Related to this is the second problem (at least in the part of the book that I managed to get through) which is the author's unswerving determination to see French peasant life, especially in the centuries before the Revolution, as unutterably dreadful - peasants, he keeps on saying, lived profoundly ignorant lives in filthy dung-smelling, mud-infested villages that were almost totally cut off from the outside world. Not until the coming of the railways and the canals did things take a turn for the better, but even then only very slowly and patchily.

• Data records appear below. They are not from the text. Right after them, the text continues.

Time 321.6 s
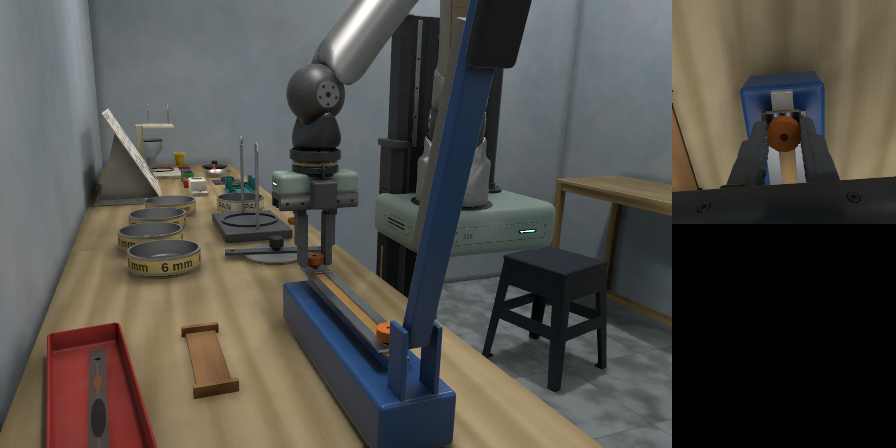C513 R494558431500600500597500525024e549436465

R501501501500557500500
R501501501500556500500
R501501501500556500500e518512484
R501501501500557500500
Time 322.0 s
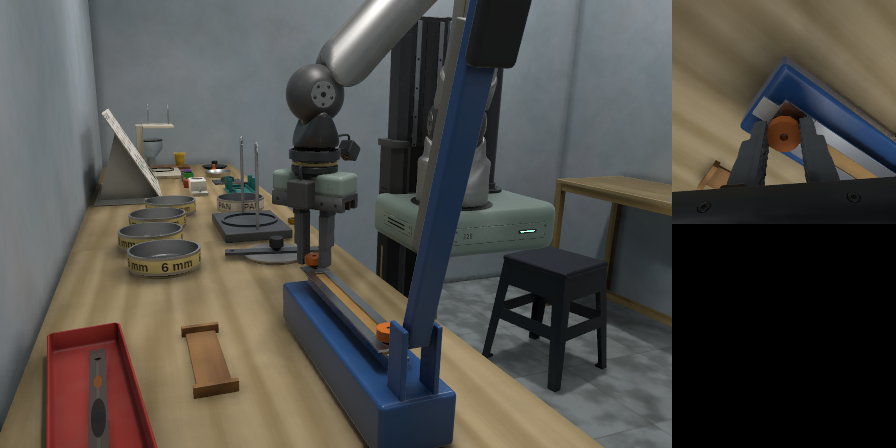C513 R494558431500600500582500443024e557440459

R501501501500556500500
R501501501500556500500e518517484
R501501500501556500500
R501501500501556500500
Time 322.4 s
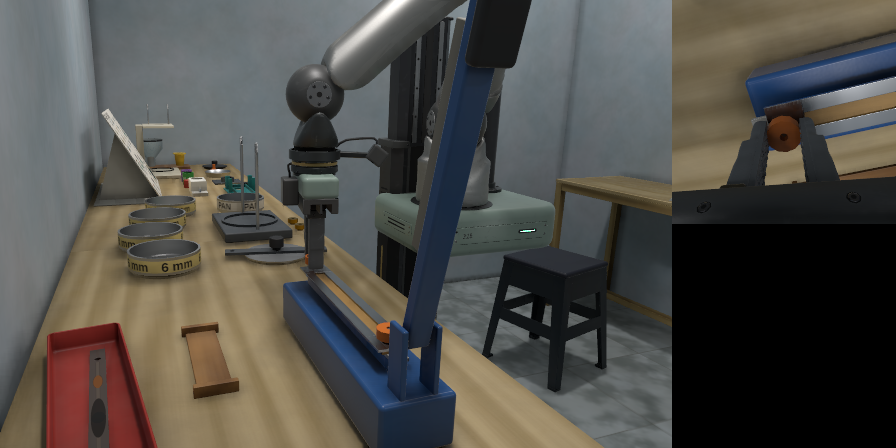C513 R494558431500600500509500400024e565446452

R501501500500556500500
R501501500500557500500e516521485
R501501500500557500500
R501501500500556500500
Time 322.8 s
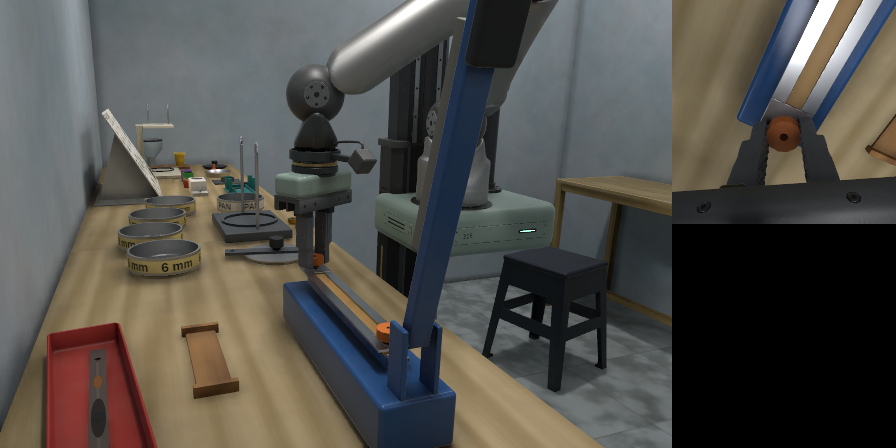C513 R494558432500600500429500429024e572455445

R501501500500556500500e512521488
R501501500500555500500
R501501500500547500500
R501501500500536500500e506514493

My own perception of rural conditions in pre-Revolutionary France is based on the work of three writers: Emanuel Le Roy Ladourie, Georges Duby, and Paul Vidal de la Blache. In his classic village study Montaillou, Ladourie gave us a wonderful description of a pre-modern French rural community consisting of people who, unlike Robb's largely anonymous hovel-dwelling monsters, we can still relate to today. Georges Duby showed us that medieval peasant life was never static but changed all the time, and sometimes in quite important ways. Vidal de la Blache drew an affectionate picture of pre-modern France using the framework of the pays, regions that for him were much wider and more distinctive (and in some ways far more comprehensible) than those that concern Graham Robb.
Though I haven't read the whole of Robb's book, judging from the 140 pages that I have read, and from what I have sampled of the rest, I'd say that anyone in search of enlightenment on conditions in rural France in days gone by would be better off reading one or all of these authors rather than Robb. An unfair review? Yes, without a doubt. But anyone fighting a losing battle to make progress with this book might be reassured to know that they are not alone, and that newspaper book critics, dazzled by style, don't always get things right.
As a final point, I'd like to draw attention to a minor but extremely irritating feature of the book. The text of the paperback version is devoid of footnotes. At one time the footnotes must have been there alright - there are several pages that refer to them at the back of the book. But for some reason the publisher (or maybe the printer) has stripped the text pages of the actual numbers, and therefore we often have no means of knowing the provenance of a lot of what Graham Robb is telling us. A minor failing, I agree, but one that is somehow typical of this highly frustrating book.